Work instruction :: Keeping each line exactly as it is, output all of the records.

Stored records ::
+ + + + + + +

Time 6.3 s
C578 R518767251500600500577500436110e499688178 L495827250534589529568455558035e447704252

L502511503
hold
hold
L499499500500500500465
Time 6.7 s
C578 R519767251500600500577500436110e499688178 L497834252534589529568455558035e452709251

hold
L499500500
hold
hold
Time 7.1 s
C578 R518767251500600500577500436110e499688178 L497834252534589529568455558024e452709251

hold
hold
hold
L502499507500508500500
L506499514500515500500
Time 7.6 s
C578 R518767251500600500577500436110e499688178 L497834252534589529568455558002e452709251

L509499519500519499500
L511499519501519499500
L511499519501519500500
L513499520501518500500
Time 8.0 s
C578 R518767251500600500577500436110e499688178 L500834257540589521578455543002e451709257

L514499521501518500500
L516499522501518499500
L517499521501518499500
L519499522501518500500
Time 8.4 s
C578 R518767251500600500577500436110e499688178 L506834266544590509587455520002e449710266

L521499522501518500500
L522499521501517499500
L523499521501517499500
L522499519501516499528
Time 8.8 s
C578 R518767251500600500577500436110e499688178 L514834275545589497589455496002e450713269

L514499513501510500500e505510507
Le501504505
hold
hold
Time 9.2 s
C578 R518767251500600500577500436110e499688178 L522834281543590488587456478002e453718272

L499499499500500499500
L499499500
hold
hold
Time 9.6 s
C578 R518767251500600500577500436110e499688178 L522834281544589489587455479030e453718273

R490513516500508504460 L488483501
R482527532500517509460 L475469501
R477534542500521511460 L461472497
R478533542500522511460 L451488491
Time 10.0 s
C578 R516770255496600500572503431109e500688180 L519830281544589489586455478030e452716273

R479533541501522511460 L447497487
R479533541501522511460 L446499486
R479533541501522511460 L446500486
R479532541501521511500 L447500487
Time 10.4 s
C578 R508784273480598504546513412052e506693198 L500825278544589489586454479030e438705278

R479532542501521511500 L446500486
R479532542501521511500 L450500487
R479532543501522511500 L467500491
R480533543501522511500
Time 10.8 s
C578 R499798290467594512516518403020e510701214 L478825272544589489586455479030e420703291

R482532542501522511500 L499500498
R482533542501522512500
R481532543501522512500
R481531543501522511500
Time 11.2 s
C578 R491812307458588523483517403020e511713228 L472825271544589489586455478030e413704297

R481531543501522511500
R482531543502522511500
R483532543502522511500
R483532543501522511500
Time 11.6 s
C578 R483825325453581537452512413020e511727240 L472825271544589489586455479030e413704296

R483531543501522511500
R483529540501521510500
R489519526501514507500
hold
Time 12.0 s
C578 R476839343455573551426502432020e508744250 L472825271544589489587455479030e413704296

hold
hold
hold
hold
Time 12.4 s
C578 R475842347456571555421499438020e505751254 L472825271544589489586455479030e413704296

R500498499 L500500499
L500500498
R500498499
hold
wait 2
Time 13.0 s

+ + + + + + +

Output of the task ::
Time 6.3 s
C578 R518767251500600500577500436110e499688178 L495827250534589529568455558035e447704252

L502511503
hold
hold
L499499500500500500465
Time 6.7 s
C578 R519767251500600500577500436110e499688178 L497834252534589529568455558035e452709251

hold
L499500500
hold
hold
Time 7.1 s
C578 R518767251500600500577500436110e499688178 L497834252534589529568455558024e452709251

hold
hold
hold
L502499507500508500500
L506499514500515500500
Time 7.6 s
C578 R518767251500600500577500436110e499688178 L497834252534589529568455558002e452709251

L509499519500519499500
L511499519501519499500
L511499519501519500500
L513499520501518500500
Time 8.0 s
C578 R518767251500600500577500436110e499688178 L500834257540589521578455543002e451709257

L514499521501518500500
L516499522501518499500
L517499521501518499500
L519499522501518500500
Time 8.4 s
C578 R518767251500600500577500436110e499688178 L506834266544590509587455520002e449710266

L521499522501518500500
L522499521501517499500
L523499521501517499500
L522499519501516499528
Time 8.8 s
C578 R518767251500600500577500436110e499688178 L514834275545589497589455496002e450713269

L514499513501510500500e505510507
Le501504505
hold
hold
Time 9.2 s
C578 R518767251500600500577500436110e499688178 L522834281543590488587456478002e453718272

L499499499500500499500
L499499500
hold
hold
Time 9.6 s
C578 R518767251500600500577500436110e499688178 L522834281544589489587455479030e453718273

R490513516500508504460 L488483501
R482527532500517509460 L475469501
R477534542500521511460 L461472497
R478533542500522511460 L451488491
Time 10.0 s
C578 R516770255496600500572503431109e500688180 L519830281544589489586455478030e452716273

R479533541501522511460 L447497487
R479533541501522511460 L446499486
R479533541501522511460 L446500486
R479532541501521511500 L447500487
Time 10.4 s
C578 R508784273480598504546513412052e506693198 L500825278544589489586454479030e438705278

R479532542501521511500 L446500486
R479532542501521511500 L450500487
R479532543501522511500 L467500491
R480533543501522511500
Time 10.8 s
C578 R499798290467594512516518403020e510701214 L478825272544589489586455479030e420703291

R482532542501522511500 L499500498
R482533542501522512500
R481532543501522512500
R481531543501522511500
Time 11.2 s
C578 R491812307458588523483517403020e511713228 L472825271544589489586455478030e413704297

R481531543501522511500
R482531543502522511500
R483532543502522511500
R483532543501522511500
Time 11.6 s
C578 R483825325453581537452512413020e511727240 L472825271544589489586455479030e413704296

R483531543501522511500
R483529540501521510500
R489519526501514507500
hold
Time 12.0 s
C578 R476839343455573551426502432020e508744250 L472825271544589489587455479030e413704296

hold
hold
hold
hold
Time 12.4 s
C578 R475842347456571555421499438020e505751254 L472825271544589489586455479030e413704296

R500498499 L500500499
L500500498
R500498499
hold
wait 2
Time 13.0 s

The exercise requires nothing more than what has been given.